Against the Clock: A Reflection on the SISU Racing Individual Time Trial — and the Challenge Ahead
The Individual Time Trial has quietly become one of the defining pillars of the SISU Racing Club Championships. It’s the discipline that strips racing back to its purest form - no wheels to hide behind, no tactics to mask weakness. Just watts, pacing, and resolve. Looking back at the journey so far only sharpens the anticipation for what awaits in 2025/26.
The inaugural 2023/24 Championships set a brutal benchmark with an uphill iTT on Innsbruck Conti. It was a climber’s dream and a heavyweight’s reckoning - light riders with power-to-weight thrived as gravity decided everything. A season later, the 2024/25 iTT flipped the script entirely. The 19 km battle on Going Coastal was long, flat, and unforgiving, rewarding efficiency, patience, and the ability to suffer at threshold for an extended stretch. It wasn’t flashy but it was decisive.
That decisiveness crowned a formidable group of reigning champions. In the men’s field, Thomas Sorensen (A, Denmark), Curtis Ames (B, Canada), Olli Lappalainen (C, Finland), Casper Casparian (D, USA), and John Mullican(E, USA) mastered the art of controlled damage. On the women’s side, Paula Charlotte (B, Germany), Sabina Bremer(C, Switzerland), and Jess Galatro (D, USA) delivered performances built on discipline and composure. The question now hangs in the air: will they return to defend their crowns?

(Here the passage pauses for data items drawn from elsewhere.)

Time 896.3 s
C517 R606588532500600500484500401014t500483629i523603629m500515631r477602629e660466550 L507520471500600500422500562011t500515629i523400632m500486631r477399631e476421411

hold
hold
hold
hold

The answer may hinge on the most intriguing iTT yet. 2025/26 introduces Toefield Tornado in New York, the shortest iTT in Championship history at just 10.3 km. Short doesn’t mean easy - far from it. Toefield Tornado is a pure test of pacing and focus, winding through New York’s fast roads where every watt counts. No drafting, no excuses - just you, your bike, and the relentless push for the perfect effort. It’s a stage designed to set the benchmark and apply early pressure on the GC, where seconds matter more than ever.

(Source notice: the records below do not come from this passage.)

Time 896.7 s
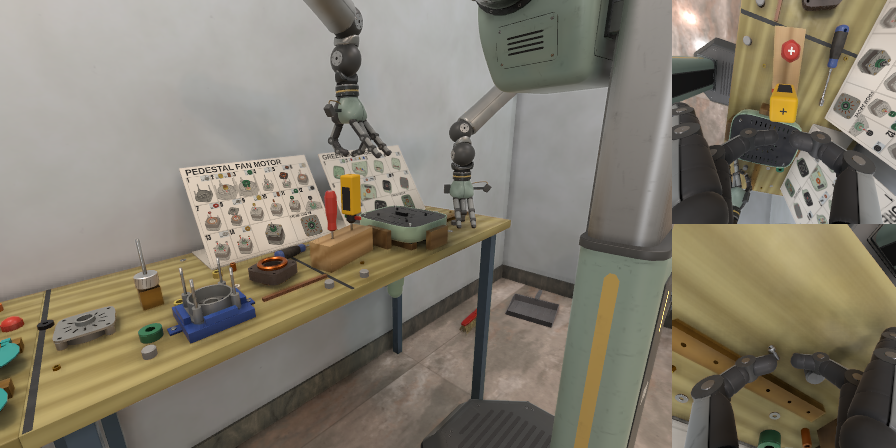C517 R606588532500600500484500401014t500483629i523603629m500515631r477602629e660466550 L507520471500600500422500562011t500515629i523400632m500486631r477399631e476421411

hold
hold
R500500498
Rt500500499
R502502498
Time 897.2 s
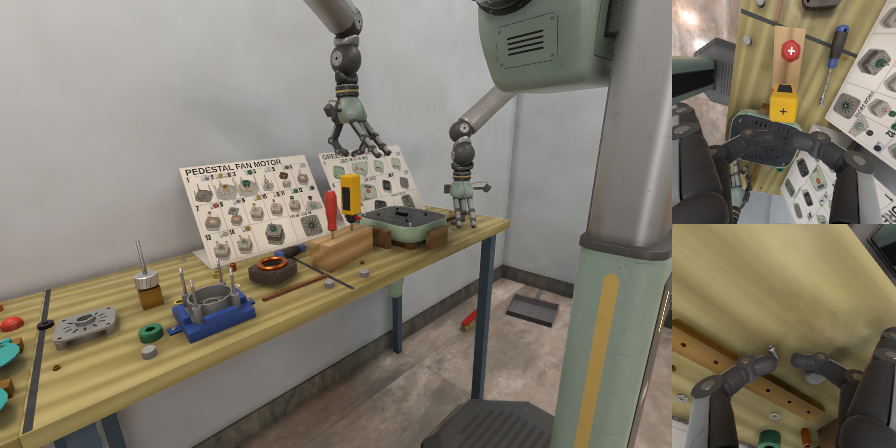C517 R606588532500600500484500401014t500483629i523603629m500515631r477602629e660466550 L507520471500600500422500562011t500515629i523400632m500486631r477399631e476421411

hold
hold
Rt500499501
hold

From a coaching perspective, the demands are clear. Pacing is everything: the fastest riders will open at roughly 95–98% of target power for the first two to three minutes, then settle into rhythm. Overcook the start and the price is paid late. Cadence discipline becomes non negotiable and small power fluctuations add up brutally over ten kilometres.
The smartest riders will ride the course, not the clock, breaking the effort into thirds: build, hold, then empty the tank when it truly counts. The winning mindset remains unchanged: calm, methodical, relentless. The clock never blinks — don’t either.
From Innsbruck’s climbs, to the endless drag of Going Coastal, and now the razor-sharp precision of Toefield Tornado, the SISU Racing iTT has evolved every year. One thing hasn’t changed: this is where champions announce themselves. The only certainty for 2025/26 is that when the countdown hits zero, history will once again be written one second at a time.